In fact, Rather suggested that the media asked tough questions, but their crime was to publicize the Bush administration's official -- and dishonest, in his view -- answers, and then move on to other news. Apparently, it was the media's job to spend the rest of the newscast pointing out just how malignantly wrong the White House was, to underline that the government (at least in Republican hands) is a throne of lies.
If that is true, then wasn't Rather condemning himself?
Rather lamented that when "reputable people" have questioned the Bush line, "the press has treated them like voices in the wilderness. These views, though they might be given air time, become lone dots -- dots that journalists don't dare connect, even if the connections are obvious, even if people on the Internet and in the independent press are making these very same connections. The mainstream press doesn't connect these dots because someone might then accuse them of editorializing, or of being the, quote, 'liberal media.'"

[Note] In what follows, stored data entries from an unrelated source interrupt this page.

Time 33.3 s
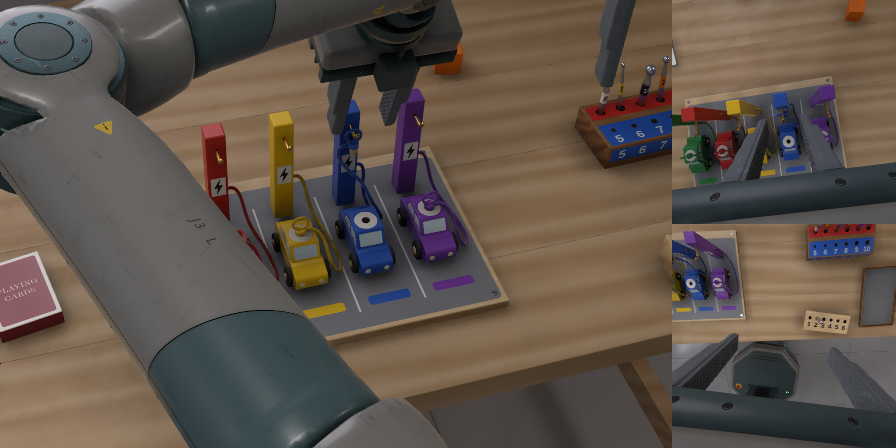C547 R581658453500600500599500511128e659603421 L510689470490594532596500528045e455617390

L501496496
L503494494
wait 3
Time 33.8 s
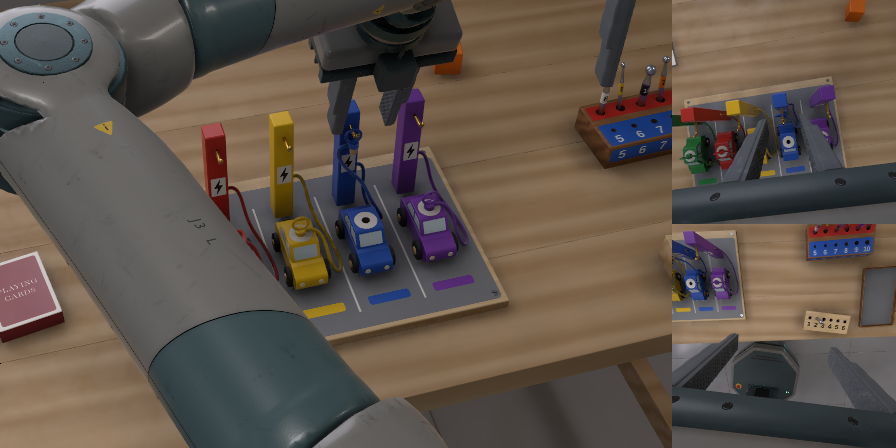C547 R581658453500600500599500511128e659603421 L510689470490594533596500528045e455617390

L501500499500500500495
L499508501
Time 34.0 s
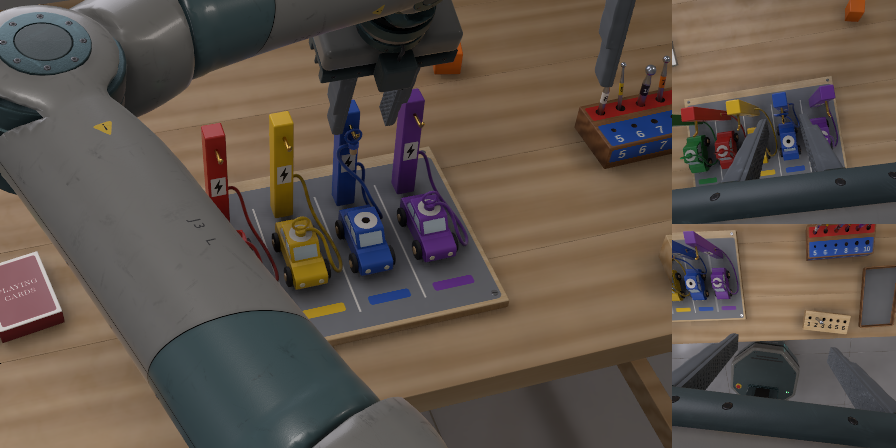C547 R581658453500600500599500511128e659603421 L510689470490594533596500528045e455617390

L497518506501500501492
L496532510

What? Critics of the Bush line weren't "voices in the wilderness." They were regular and honored guests. Take ABC. That network not only aired sappy soundbites with Saddam, but sympathetic interviews with Saddam spokesman Tariq Aziz, with Saddam-funded "human shields" from America, and with "diverse" protesters in the streets with Ramsey Clark, Saddam's defense lawyer. U.N. experts like Hans Blix, a man vocally against any military intervention, were treated like gurus.
The major media disrespected the anti-war, anti-Bush side? This is clearly the loopiest passage in the whole speech -- if you don't count the entire vibe of document-faking Dan Rather posing as a guardian of journalism.
Dan Rather, do us all a favor. For once and for all, retire.